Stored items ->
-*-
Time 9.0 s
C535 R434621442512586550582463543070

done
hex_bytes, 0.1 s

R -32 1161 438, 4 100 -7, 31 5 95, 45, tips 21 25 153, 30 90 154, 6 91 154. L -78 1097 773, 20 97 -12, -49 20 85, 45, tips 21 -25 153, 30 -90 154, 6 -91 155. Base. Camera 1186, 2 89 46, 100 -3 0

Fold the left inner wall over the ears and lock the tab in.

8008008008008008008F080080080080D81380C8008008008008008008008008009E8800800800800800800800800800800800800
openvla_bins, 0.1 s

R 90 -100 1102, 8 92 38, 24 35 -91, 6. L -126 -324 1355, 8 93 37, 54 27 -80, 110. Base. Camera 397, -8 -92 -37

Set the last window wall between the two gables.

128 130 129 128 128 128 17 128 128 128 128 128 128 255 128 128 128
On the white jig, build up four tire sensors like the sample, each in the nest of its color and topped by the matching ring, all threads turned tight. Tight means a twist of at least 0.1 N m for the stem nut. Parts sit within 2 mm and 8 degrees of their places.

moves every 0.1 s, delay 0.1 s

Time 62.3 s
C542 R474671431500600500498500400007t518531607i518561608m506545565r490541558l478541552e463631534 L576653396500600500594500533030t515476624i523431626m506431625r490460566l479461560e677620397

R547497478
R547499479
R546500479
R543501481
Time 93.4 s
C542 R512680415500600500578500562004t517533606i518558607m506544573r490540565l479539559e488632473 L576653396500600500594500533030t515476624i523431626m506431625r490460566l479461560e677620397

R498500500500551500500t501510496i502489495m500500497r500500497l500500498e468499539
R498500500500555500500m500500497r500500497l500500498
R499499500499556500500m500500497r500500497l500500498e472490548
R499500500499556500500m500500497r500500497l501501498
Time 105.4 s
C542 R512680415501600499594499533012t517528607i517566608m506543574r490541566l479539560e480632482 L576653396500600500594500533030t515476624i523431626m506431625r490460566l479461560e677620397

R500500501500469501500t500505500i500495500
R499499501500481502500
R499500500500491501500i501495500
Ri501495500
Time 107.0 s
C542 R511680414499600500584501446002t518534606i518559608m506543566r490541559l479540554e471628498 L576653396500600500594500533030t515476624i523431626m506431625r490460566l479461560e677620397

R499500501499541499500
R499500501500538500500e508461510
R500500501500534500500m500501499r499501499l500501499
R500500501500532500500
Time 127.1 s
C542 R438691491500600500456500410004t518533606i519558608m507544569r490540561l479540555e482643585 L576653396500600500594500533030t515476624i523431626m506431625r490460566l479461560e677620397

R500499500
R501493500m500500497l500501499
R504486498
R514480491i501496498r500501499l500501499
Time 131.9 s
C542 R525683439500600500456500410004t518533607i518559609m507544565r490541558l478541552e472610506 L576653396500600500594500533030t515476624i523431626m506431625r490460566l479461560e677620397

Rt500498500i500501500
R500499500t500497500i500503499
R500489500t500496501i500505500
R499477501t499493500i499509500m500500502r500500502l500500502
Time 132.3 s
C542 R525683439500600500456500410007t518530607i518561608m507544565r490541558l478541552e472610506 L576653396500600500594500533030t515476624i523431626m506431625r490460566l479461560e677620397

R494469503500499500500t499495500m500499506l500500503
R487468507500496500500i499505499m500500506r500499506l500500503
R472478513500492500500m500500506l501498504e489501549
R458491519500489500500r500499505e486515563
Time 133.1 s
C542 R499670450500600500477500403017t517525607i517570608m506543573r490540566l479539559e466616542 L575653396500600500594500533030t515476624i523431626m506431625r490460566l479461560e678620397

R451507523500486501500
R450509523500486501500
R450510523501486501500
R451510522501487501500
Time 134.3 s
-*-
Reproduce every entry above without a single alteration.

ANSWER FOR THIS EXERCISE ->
Time 9.0 s
C535 R434621442512586550582463543070

done
hex_bytes, 0.1 s

R -32 1161 438, 4 100 -7, 31 5 95, 45, tips 21 25 153, 30 90 154, 6 91 154. L -78 1097 773, 20 97 -12, -49 20 85, 45, tips 21 -25 153, 30 -90 154, 6 -91 155. Base. Camera 1186, 2 89 46, 100 -3 0

Fold the left inner wall over the ears and lock the tab in.

8008008008008008008F080080080080D81380C8008008008008008008008008009E8800800800800800800800800800800800800
openvla_bins, 0.1 s

R 90 -100 1102, 8 92 38, 24 35 -91, 6. L -126 -324 1355, 8 93 37, 54 27 -80, 110. Base. Camera 397, -8 -92 -37

Set the last window wall between the two gables.

128 130 129 128 128 128 17 128 128 128 128 128 128 255 128 128 128
On the white jig, build up four tire sensors like the sample, each in the nest of its color and topped by the matching ring, all threads turned tight. Tight means a twist of at least 0.1 N m for the stem nut. Parts sit within 2 mm and 8 degrees of their places.

moves every 0.1 s, delay 0.1 s

Time 62.3 s
C542 R474671431500600500498500400007t518531607i518561608m506545565r490541558l478541552e463631534 L576653396500600500594500533030t515476624i523431626m506431625r490460566l479461560e677620397

R547497478
R547499479
R546500479
R543501481
Time 93.4 s
C542 R512680415500600500578500562004t517533606i518558607m506544573r490540565l479539559e488632473 L576653396500600500594500533030t515476624i523431626m506431625r490460566l479461560e677620397

R498500500500551500500t501510496i502489495m500500497r500500497l500500498e468499539
R498500500500555500500m500500497r500500497l500500498
R499499500499556500500m500500497r500500497l500500498e472490548
R499500500499556500500m500500497r500500497l501501498
Time 105.4 s
C542 R512680415501600499594499533012t517528607i517566608m506543574r490541566l479539560e480632482 L576653396500600500594500533030t515476624i523431626m506431625r490460566l479461560e677620397

R500500501500469501500t500505500i500495500
R499499501500481502500
R499500500500491501500i501495500
Ri501495500
Time 107.0 s
C542 R511680414499600500584501446002t518534606i518559608m506543566r490541559l479540554e471628498 L576653396500600500594500533030t515476624i523431626m506431625r490460566l479461560e677620397

R499500501499541499500
R499500501500538500500e508461510
R500500501500534500500m500501499r499501499l500501499
R500500501500532500500
Time 127.1 s
C542 R438691491500600500456500410004t518533606i519558608m507544569r490540561l479540555e482643585 L576653396500600500594500533030t515476624i523431626m506431625r490460566l479461560e677620397

R500499500
R501493500m500500497l500501499
R504486498
R514480491i501496498r500501499l500501499
Time 131.9 s
C542 R525683439500600500456500410004t518533607i518559609m507544565r490541558l478541552e472610506 L576653396500600500594500533030t515476624i523431626m506431625r490460566l479461560e677620397

Rt500498500i500501500
R500499500t500497500i500503499
R500489500t500496501i500505500
R499477501t499493500i499509500m500500502r500500502l500500502
Time 132.3 s
C542 R525683439500600500456500410007t518530607i518561608m507544565r490541558l478541552e472610506 L576653396500600500594500533030t515476624i523431626m506431625r490460566l479461560e677620397

R494469503500499500500t499495500m500499506l500500503
R487468507500496500500i499505499m500500506r500499506l500500503
R472478513500492500500m500500506l501498504e489501549
R458491519500489500500r500499505e486515563
Time 133.1 s
C542 R499670450500600500477500403017t517525607i517570608m506543573r490540566l479539559e466616542 L575653396500600500594500533030t515476624i523431626m506431625r490460566l479461560e678620397

R451507523500486501500
R450509523500486501500
R450510523501486501500
R451510522501487501500
Time 134.3 s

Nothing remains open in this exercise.